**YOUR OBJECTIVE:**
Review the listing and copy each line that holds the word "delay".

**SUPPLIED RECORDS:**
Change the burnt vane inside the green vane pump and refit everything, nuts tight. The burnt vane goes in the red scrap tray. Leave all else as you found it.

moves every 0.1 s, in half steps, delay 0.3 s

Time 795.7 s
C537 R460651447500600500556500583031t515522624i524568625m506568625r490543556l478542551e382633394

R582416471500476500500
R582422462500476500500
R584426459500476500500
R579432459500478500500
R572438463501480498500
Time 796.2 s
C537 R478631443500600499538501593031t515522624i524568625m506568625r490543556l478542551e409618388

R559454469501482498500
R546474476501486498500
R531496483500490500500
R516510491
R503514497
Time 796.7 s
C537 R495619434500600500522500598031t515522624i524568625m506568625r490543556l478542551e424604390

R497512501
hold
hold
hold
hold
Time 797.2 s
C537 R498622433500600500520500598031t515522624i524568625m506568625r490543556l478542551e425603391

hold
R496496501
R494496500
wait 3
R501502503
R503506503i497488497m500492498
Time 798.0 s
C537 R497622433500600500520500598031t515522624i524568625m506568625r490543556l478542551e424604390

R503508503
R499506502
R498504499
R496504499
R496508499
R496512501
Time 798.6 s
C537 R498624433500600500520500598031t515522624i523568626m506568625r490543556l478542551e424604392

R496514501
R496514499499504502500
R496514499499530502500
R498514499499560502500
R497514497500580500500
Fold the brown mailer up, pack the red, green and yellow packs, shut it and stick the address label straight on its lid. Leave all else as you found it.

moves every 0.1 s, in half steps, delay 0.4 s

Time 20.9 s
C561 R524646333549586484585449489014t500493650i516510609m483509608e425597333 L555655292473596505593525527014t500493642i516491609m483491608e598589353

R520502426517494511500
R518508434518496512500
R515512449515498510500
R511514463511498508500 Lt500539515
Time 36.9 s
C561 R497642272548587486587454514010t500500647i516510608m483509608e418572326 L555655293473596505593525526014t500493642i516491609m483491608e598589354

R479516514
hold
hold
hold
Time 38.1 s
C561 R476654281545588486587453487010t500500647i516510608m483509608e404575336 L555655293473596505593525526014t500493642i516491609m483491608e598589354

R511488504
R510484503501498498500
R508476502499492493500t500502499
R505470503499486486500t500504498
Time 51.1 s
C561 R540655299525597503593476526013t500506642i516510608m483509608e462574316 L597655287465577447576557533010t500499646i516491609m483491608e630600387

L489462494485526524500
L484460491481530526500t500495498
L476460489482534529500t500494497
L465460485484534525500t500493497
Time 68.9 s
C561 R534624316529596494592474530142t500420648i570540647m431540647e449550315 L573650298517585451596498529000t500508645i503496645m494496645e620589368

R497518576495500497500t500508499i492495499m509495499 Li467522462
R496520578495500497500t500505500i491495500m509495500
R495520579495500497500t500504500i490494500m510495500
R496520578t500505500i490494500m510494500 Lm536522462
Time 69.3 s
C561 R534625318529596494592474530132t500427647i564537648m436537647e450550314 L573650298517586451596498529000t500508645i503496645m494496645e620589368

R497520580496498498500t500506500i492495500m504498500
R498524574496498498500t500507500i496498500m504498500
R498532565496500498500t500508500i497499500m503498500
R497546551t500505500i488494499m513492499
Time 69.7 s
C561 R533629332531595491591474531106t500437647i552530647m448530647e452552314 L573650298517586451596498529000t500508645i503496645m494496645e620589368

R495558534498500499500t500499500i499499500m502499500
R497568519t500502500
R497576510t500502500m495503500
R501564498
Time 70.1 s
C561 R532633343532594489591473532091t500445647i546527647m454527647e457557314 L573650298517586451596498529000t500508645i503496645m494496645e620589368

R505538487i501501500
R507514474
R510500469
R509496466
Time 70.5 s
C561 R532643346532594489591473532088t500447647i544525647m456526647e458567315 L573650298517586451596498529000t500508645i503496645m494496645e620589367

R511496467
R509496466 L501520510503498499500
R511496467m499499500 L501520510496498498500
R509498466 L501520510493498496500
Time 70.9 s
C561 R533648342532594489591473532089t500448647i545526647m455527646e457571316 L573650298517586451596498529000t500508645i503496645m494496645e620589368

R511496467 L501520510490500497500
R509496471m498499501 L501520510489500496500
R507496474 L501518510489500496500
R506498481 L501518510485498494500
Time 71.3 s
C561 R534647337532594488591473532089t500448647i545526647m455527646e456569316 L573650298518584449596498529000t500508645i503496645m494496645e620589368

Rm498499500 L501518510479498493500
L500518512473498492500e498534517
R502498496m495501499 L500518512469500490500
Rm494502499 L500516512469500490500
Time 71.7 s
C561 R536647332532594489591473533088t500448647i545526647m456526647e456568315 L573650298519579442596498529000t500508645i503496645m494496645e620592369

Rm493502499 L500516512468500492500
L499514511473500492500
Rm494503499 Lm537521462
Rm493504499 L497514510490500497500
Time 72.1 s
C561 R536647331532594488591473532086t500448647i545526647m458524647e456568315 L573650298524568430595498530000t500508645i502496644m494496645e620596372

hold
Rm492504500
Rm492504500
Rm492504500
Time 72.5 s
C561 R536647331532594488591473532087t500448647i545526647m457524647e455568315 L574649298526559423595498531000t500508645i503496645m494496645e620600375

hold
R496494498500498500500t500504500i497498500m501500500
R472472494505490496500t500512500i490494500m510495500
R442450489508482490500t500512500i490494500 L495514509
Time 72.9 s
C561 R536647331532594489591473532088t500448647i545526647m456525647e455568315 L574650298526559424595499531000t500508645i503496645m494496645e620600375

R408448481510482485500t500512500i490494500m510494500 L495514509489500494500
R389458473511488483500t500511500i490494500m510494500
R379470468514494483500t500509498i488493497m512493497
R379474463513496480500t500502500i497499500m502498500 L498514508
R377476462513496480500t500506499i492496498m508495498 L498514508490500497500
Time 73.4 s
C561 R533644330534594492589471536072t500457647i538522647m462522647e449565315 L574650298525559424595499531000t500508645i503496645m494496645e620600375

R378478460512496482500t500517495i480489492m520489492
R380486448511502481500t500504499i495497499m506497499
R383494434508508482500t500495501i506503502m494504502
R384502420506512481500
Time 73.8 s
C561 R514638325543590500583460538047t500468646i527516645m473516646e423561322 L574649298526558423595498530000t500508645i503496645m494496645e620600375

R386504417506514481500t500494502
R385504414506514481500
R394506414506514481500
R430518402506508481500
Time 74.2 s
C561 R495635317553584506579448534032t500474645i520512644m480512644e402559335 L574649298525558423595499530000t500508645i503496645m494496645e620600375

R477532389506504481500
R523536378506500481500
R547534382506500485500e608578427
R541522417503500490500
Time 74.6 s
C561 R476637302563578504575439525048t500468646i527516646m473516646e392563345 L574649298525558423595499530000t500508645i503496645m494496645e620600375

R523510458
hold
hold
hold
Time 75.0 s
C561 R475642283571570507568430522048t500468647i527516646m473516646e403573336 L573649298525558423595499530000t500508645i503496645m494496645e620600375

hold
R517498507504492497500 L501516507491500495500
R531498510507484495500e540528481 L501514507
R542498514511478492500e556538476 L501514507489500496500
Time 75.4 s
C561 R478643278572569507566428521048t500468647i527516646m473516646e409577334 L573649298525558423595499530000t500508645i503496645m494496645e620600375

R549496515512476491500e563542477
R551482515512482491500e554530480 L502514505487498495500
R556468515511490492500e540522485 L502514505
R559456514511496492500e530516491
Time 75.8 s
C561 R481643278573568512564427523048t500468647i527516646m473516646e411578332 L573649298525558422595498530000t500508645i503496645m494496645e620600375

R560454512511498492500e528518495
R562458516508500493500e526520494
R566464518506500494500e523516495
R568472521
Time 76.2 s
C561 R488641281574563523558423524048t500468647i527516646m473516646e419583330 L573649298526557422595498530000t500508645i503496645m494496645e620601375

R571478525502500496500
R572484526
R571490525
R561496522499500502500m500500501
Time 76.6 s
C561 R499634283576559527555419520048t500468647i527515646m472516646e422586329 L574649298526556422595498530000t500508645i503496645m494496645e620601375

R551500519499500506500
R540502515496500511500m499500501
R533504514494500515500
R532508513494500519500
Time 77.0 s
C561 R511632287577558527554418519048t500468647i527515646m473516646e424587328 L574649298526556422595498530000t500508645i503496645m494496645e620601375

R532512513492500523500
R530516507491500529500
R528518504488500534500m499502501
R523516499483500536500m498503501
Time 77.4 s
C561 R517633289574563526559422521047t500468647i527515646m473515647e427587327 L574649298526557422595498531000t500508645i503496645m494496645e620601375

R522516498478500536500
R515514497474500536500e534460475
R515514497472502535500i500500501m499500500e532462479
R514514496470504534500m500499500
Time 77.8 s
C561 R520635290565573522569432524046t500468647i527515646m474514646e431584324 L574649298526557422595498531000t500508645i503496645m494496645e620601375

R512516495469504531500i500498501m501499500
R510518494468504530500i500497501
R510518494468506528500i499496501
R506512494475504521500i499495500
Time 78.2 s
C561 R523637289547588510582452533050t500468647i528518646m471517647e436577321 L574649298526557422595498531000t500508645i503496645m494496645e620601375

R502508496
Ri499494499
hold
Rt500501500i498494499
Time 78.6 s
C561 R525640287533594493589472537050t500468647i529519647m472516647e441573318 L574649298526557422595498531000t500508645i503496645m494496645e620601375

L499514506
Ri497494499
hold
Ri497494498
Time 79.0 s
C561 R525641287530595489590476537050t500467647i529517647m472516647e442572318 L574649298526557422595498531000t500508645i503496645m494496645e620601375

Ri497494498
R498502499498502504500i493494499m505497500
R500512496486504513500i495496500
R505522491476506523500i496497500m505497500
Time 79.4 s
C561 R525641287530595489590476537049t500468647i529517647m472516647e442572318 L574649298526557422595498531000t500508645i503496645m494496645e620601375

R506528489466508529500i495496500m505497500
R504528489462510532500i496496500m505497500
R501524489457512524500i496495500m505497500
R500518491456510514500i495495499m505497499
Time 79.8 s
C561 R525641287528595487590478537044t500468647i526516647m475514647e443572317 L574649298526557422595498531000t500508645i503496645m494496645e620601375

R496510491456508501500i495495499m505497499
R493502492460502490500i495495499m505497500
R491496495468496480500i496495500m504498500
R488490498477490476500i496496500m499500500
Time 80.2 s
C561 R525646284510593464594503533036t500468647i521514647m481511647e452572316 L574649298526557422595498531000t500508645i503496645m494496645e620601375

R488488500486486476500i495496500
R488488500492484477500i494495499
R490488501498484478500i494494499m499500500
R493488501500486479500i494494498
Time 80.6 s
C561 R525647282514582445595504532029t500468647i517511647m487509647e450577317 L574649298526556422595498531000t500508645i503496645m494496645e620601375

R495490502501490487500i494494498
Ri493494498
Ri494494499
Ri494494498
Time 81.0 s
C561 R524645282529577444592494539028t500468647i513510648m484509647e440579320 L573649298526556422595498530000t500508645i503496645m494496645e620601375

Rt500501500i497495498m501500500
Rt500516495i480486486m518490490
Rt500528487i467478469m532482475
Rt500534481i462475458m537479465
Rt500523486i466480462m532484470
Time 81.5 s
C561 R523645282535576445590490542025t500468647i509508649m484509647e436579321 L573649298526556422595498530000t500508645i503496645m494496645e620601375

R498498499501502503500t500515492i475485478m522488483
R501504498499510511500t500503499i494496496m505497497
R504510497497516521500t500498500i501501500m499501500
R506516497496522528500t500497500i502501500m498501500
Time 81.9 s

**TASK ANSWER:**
moves every 0.1 s, in half steps, delay 0.3 s
moves every 0.1 s, in half steps, delay 0.4 s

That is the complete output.